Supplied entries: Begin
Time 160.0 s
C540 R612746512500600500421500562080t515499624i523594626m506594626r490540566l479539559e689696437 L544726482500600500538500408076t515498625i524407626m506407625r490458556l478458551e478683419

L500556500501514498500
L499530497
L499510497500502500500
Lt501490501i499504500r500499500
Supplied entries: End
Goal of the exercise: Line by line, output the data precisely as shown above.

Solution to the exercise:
Time 160.0 s
C540 R612746512500600500421500562080t515499624i523594626m506594626r490540566l479539559e689696437 L544726482500600500538500408076t515498625i524407626m506407625r490458556l478458551e478683419

L500556500501514498500
L499530497
L499510497500502500500
Lt501490501i499504500r500499500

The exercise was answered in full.